希望の船―舟木一夫 『浮世まかせ』の風に…

2022-04-17 | 世情もろもろ
「進め、舟木号!」
そんな風に言葉にしたくなる2022年のステージ。
 昨年春―2021年4月、習志野(千葉県)からスタートしたconcert tour2021。その出発に際して、私は他の原稿に、
「航路の先の見えない船出だ」
と、記した。
 世の中はコロナ禍。目に見えない災禍が世界中に蔓延していた。その前年、2020年の公演は舟木一夫公演ももちろんだが、あらゆる演劇やライヴ、イベント、そして、スポーツも中止となった。

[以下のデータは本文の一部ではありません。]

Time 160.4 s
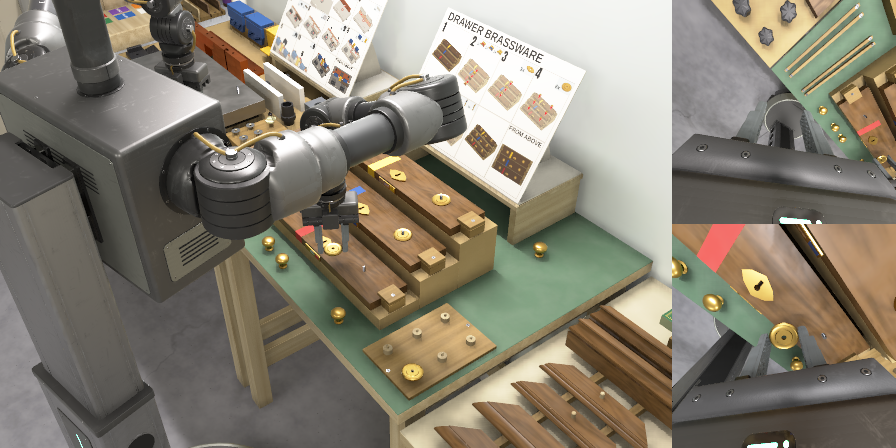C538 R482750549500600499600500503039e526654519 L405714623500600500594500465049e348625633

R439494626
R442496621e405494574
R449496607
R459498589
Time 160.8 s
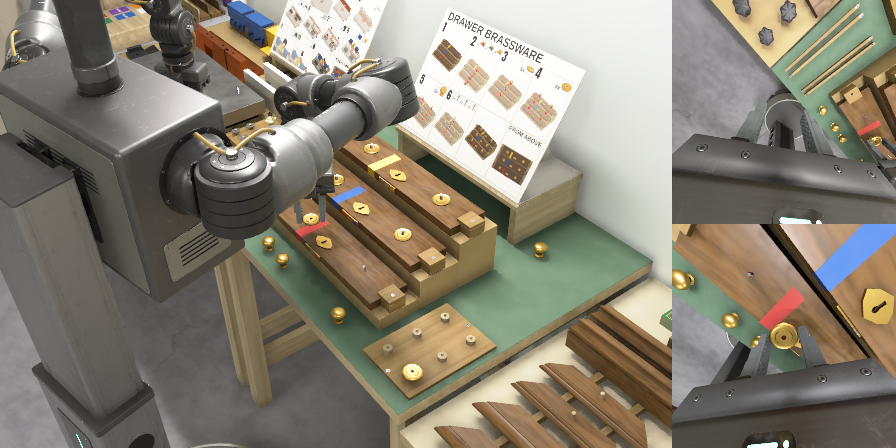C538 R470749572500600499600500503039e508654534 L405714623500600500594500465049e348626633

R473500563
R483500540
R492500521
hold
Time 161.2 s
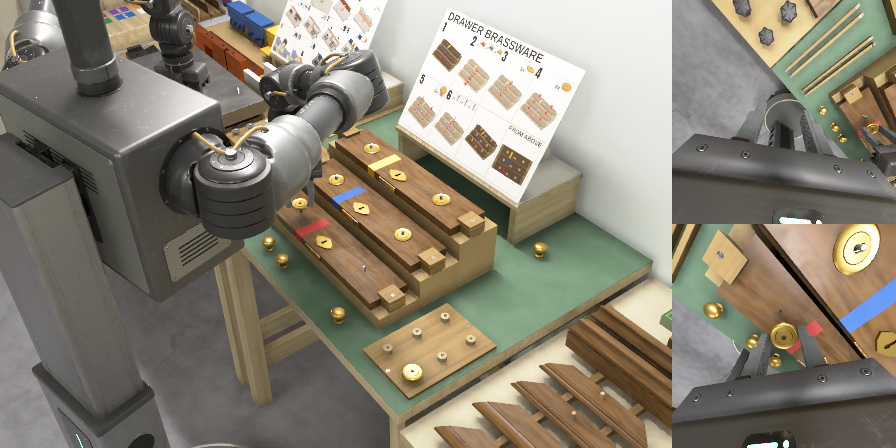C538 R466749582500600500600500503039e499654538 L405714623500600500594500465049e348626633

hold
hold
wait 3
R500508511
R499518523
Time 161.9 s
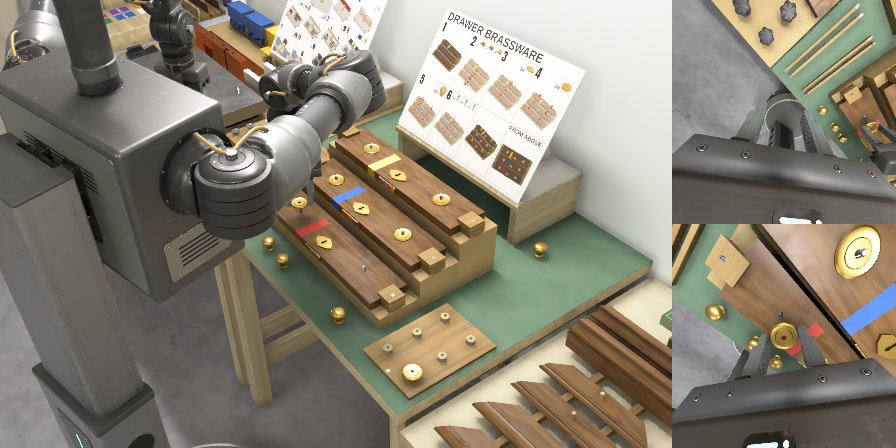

 ある高校の野球部、監督が2020年甲子園の高校野球大会の中止を部員に伝えた。高校三年生の部員はその年が最後だ。球児たちは泣いていた。そんな事象があちこちで見られ、目に見えない敵(!ウイルス)との闘いは古代の昔から人類の歴史にはあったとはいえ、私たちは経験したことのない災禍だった。
 そんな風に、人々から大切なものを奪った。そういう年だった2020年が過ぎて、2021年はコロナ禍とともに動き出した。

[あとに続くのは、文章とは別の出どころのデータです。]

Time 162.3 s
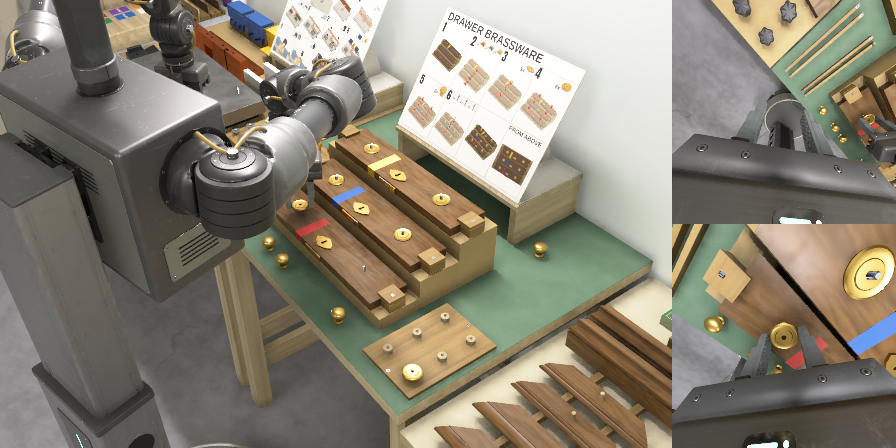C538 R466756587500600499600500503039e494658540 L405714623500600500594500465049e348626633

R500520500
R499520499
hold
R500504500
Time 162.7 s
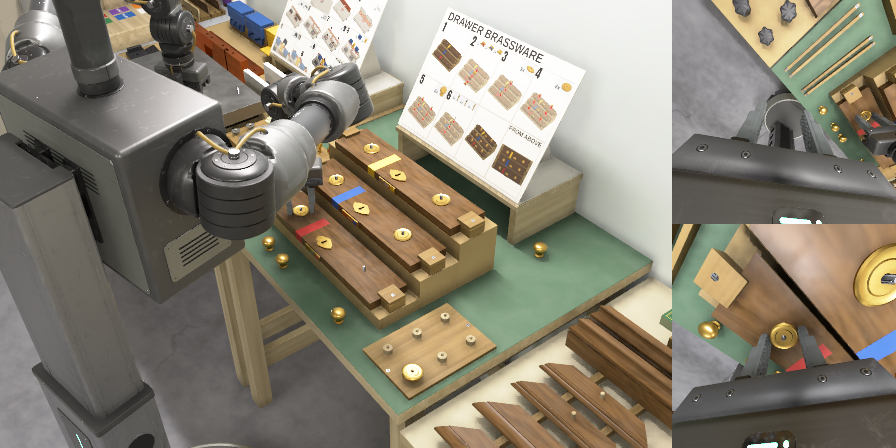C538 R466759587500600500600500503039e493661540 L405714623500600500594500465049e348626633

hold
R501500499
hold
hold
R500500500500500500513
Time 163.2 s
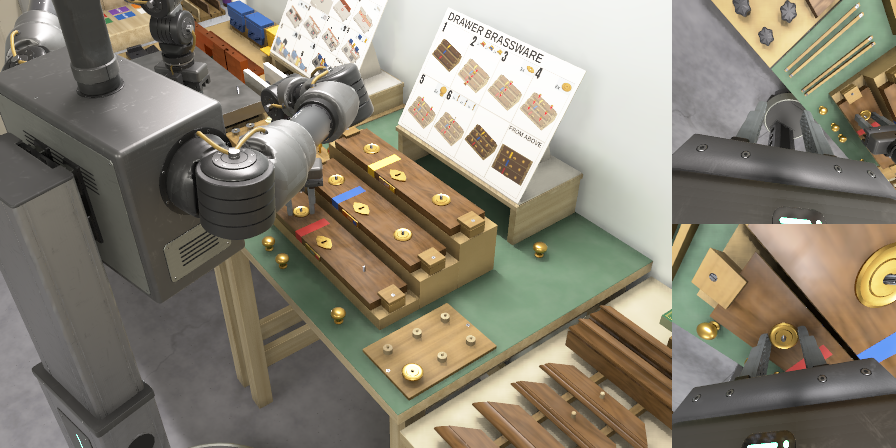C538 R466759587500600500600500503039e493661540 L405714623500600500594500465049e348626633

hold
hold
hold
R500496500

 そんな渦中からの船出だったから、航海の先は闇夜―か。
「それでも、希望はある」―と、私は、その原稿に書いた。その船の船長(キャプテン)が、〞舟木一夫〞だから…。
「何かやりそうだから、ね。この人は…。奇跡があるかも…」
と、胸底で、呟いた。
 そして、2022年、『60周年』という想いとともに、船は航海を続ける。
「進め、舟木号!」
と、つい力強く言葉にしてしまいたいような、今度は明確な目標が見える。航路の先は闇夜ではない。

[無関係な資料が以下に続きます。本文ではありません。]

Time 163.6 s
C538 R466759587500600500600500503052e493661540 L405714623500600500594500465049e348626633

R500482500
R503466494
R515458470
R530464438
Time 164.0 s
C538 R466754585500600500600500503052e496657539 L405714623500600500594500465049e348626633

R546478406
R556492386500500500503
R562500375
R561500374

 ウイルス禍、頻繁に起こる自然災害、そして、大国が起こす理不尽な戦争―世界に不安材料が溢れた2022年の春だ。そんな不安定な時代(時期)が、私たちの生ある時間の中に、この地球上にくるとは予想もしていなかった。
 が、未来は、予想もしていない所に向かっていくことは多々あるものだ。
 そして、私は、予想もしていなかったよい未来、幸福な未来へと辿り着いた―と、『舟木号』の乗員(乗組員?)になっているその時間の中で、確信している。
 希望はある。光はある。
 現在(いま)、世界は大きな時代の境目に立ってしまったようだが、それでも、希望(のぞみ)はある。この船は希望の船だ。
 一年前には、闇夜の航海に出航したかに思えたが、一年後の現在、光をみている。
 何があっても、この船は進む、航海をつづけるのだ!―と、外(!)の暗い世界に知らしめる!……などと、その時ばかりは、威勢よく心が叫ぶ。
 4月12日、東京八王子の大きなホール、そこから、また、航海がつづく。『浮世まかせ』という大きな温もりある歌と、同じくらいの温かい舟木一夫の歌と想いを出航の合図にして、次へと進む。珠玉の二時間半に幸福ばかりを残して、次の港へと錨をあげる。
―進め、希望の船―
 ステージの終わり、〞舟木一夫〞は、「同じ飛行船に乗ってここまで来た」…云々と語ったが、その飛行船は、今、希望の船になった―と、私は、勝手に思いめぐらせた。
『浮世まかせ』の歌におくられて、全ての人にここまで歩いてきた人生という道程がある、それらの道のすべてを、♪いいさ、そうだよ♪と、全肯定して、船が出ていく。次へ…と。
「きっと、また会おう」
 そういっているかのように、両手を大きく振った。とびきりの笑顔とキラキラ瞳が再会の約束だ。
「そう、きっと、また会おう」
 私も同じ言葉を返して、両の手を大きく振った。
                        2022/4/14


【追記】この4月は首都圏の公演が多い。が、私の手元にあるチケットは5月の川口市の公演―まだまだ先だ~! (いつも「日の経つのが早いね」などといっているくせに(笑)と、つい気落ちしていたら、そこへ、友人から連絡。「相模大野に行かれなくなった~」と。実は、「行かれなくなったりしたら、とりあえずは連絡して」と友人たちに言っておいてよかった!と、顔がほころんでしまった(笑)。いや、いかれなくなった友人の無念を噛みしめて、相模大野(4/27だった?)に行かなければ(と、義務のような口調と裏腹の心のウキウキは何?)
 その幸運に背中を押されて、サァ!仕事しよう。

【追記】その2
ちょっと、『浮世まかせ』の歌に触れたくて、追記のその2―。
 この歌については、以前も綴り、幾年か前にもほかの原稿にも書いている。
 この歌は、どれほど語っても語りつくせないほど、大きな歌になった。作詞作曲の上田成幸氏(舟木一夫)は、この歌を書いた当初は、さして時間もかけずにパッと書き上げたと、言っていたが、その後、大きく成長した歌だ。
 正直に明かすと、その頃は、その深さも温もりもよくわからなかった。現在(いま)、この歌のひとつひとつの詩が、言葉が、メロディとともに、胸の奥深くに染み込んでくる。本当に、良い歌になった(エラそうに、生意気に語る私)。